Por último, tampoco es verdad que la autoridad responsable haya dejado de tomar en cuenta el salario que venía percibiendo el quejoso al servicio de la demandada pues, como ya quedó de manifiesto, el quejoso no logró acreditar un tope diverso al consignado en las Normas para Jubilación del Personal de Confianza de primero de enero de mil novecientos ochenta y siete, sino que, por el contrario, del recibo de pago que en copia fotostática obra a foja 60, aportado por el propio trabajador, correspondiente a la segunda quincena de agosto de mil novecientos noventa y siete, se desprende lo afirmado por la hoy tercera perjudicada al producir su contestación a la demanda; es decir, que el actor percibía, bajo el concepto 1100 un salario diario de "$93.85" y como importe neto quincenal "$2,895.01", lo que se corroboró con el resultado de la inspección propuesta por aquélla en el apartado V de su ofrecimiento de pruebas, en la que el actuario de la Junta dio fe e hizo constar "... que en este acto me exhiben los recibos de pago del C. Hernández Aldama José Guadalupe ... de los meses de junio y julio de mil novecientos noventa y siete en original, de los cuales se desprende: que sí aparecen todos y cada uno de los incisos ..." (foja 86 vuelta), entre otros: "... 3. Que el actor percibió en la primera quincena del mes de julio de 1997 como salario diario la cantidad de $93.85, bajo la clave 1100.-4. Que la clave 1100 corresponde al concepto sueldo regular, según el reverso de los recibos de pago. ..." (foja 63); apreciándolo así la Junta del conocimiento, al determinar: "... con la prueba de inspección ofrecida por la parte demandada en su apartado 5, de su ofrecimiento de pruebas, dicha demandada acredita que el salario diario percibido por el actor era el de $93.85, resultando por tanto falso el salario que dice percibía la actora, consecuentemente el monto de la pensión jubilatoria que reclama ..." (foja 103).

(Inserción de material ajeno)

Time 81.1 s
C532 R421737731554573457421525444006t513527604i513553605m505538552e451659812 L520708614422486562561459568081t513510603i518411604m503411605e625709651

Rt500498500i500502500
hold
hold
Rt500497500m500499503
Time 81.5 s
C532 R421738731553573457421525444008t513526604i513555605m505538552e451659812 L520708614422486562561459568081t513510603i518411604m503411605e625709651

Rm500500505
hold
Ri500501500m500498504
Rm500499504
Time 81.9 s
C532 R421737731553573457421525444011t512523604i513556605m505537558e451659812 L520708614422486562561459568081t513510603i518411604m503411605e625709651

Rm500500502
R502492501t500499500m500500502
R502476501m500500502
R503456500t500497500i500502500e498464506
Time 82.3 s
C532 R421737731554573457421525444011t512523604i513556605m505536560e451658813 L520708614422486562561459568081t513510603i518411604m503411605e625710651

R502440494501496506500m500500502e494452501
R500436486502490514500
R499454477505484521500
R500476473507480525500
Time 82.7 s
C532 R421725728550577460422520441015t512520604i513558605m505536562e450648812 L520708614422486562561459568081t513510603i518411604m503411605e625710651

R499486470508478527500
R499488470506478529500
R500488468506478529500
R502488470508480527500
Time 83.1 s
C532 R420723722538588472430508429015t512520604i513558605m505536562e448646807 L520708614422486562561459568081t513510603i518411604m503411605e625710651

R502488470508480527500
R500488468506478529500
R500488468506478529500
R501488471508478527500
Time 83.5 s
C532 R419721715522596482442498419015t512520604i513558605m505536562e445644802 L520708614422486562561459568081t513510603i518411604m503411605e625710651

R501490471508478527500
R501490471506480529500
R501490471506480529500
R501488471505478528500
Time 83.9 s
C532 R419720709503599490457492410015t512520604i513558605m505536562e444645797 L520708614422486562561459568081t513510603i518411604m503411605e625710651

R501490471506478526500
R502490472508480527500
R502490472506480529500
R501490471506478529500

En consecuencia, al resultar infundados los conceptos de violación que se hicieron valer, y sin que este Tribunal Colegiado advierta deficiencia de la queja que suplir, procede negar el amparo y protección de la Justicia Federal.
Por lo expuesto y fundado, con apoyo además en los artículos 46, 158, 184, 188 y 190 de la Ley de Amparo, se resuelve:
ÚNICO.-La Justicia de la Unión no ampara ni protege a José Guadalupe Hernández Aldama, contra el acto de la Junta Especial Número Cuatro de la Federal de Conciliación y Arbitraje, que hizo consistir en el laudo de seis de abril de mil novecientos noventa y nueve, dictado en el juicio laboral número 1063/97, seguido por el propio quejoso, en contra de Ferrocarriles Nacionales de México y otro.
Notifíquese; con testimonio de esta resolución, vuelvan los autos a la autoridad responsable; háganse las anotaciones correspondientes y, en su oportunidad, archívese el expediente como asunto concluido.
Así, por unanimidad de votos lo resolvió el Sexto Tribunal Colegiado en Materia de Trabajo del Primer Circuito que integran los CC. Magistrados: presidente, Genaro Rivera, María del Rosario Mota Cienfuegos y Carolina Pichardo Blake, siendo relator el primero de los nombrados.